For Virtual Traffic Manager appliance/virtual appliance/cloud instance variants, the current value of the Admin Server port is displayed on the console. For software variants, read the configuration file ZEUSHOME/admin/website. The absence of an entry in this file means that the Admin Server port is the default 9090.

•The control port: By default, this is TCP port 9080. The Virtual Traffic Manager uses this port for the control protocol to communicate changes in configuration data between Virtual Traffic Managers. This port does not need to be exposed outside the cluster.

To learn the current value of the control port, read the configuration file ZEUSHOME/zxtm/global.cfg. The absence of a entry in this file means that the control port is the default 9080.

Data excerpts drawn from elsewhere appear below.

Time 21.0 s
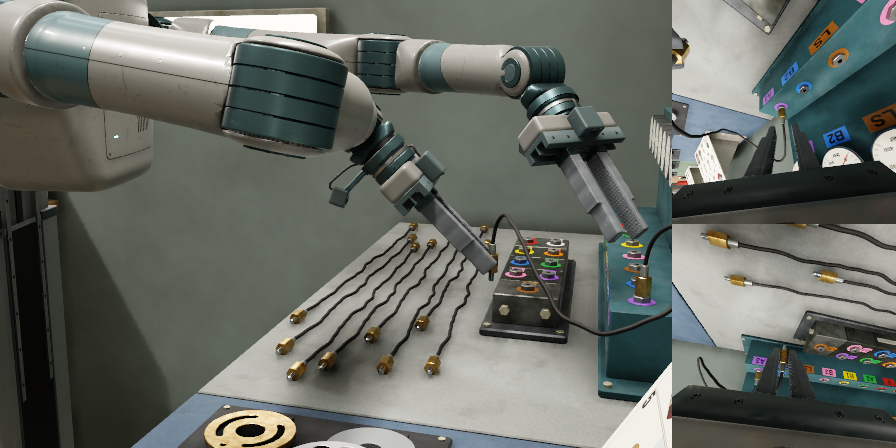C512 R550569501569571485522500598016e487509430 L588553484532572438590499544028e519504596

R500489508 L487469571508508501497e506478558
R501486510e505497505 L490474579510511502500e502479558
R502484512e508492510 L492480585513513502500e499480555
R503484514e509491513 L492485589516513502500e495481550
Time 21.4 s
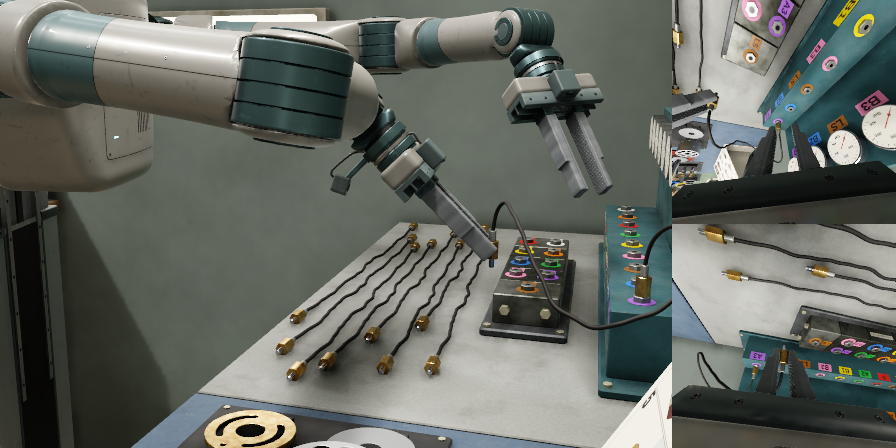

•The REST API port: By default, this is TCP port 9070. The REST API is an alternative programmatic method of configuring the Virtual Traffic Manager. For more information, see the Virtual Traffic Manager: REST API Guide available from the Ivanti Web site, at www.ivanti.com.

To learn the current value of the REST API port, click System > Security > REST API in the Admin UI and observe the value set in rest!port.

During initial configuration, if the Virtual Traffic Manager determines that any of the default ports are unavailable, the affected port number is incremented by 1 until the Virtual Traffic Manager detects a free port. Thus, in this scenario you might find that your Admin Server port is set to 9091, 9092, or higher. This is equivalently true for the Control port (8081 or higher) or the REST API port (9071 or higher).

ATTENTION
All references to port values shown throughout this guide and all other Virtual Traffic Manager user documentation should be read to mean the default value shown here or whatever value has been set/chosen in its place.

The Admin Server and REST API ports can be user-redefined as required on the System > Security page of the Virtual Traffic Manager Admin UI. You should then update your firewall rules accordingly.

The Virtual Traffic Manager also uses broadcasts to identify other Virtual Traffic Managers. These broadcasts are sent to the multicast address, 239.100.1.1 on port 9090 (or alternative). All Virtual Traffic Manager cluster members listen on this address. To modify the broadcast IP address and port, use the settings in System > Fault Tolerance.

If you have configured each Virtual Traffic Manager in your cluster to use a dedicated Management Network as described in Dedicated Management Network, this management traffic will be restricted to that network alone. It should not be possible to connect to any of the Virtual Traffic Manager management ports from another network. Nevertheless, you should still firewall these ports off from untrusted sources, for example, in the event that a configuration error relaxes the Virtual Traffic Manager’s management restrictions, or the management network is accidentally exposed.

Virtual Traffic Manager virtual appliances and cloud instances run a local NTP service that listens for NTP (time) requests on all interfaces (see Synchronizing Time from the Virtual Traffic Manager). The NTP services runs on port 123 (UDP and TCP). It is safe to firewall these ports off if you do not wish to use the Virtual Traffic Manager as a local time source.

ATTENTION
One of the tests the Virtual Traffic Manager uses to detect network availability is ping. The Virtual Traffic Manager may not function correctly if your firewall or local TCP/IP tunings disable or rate-limit ICMP packets to the default gateway, the back-end nodes and the other Virtual Traffic Managers in the cluster.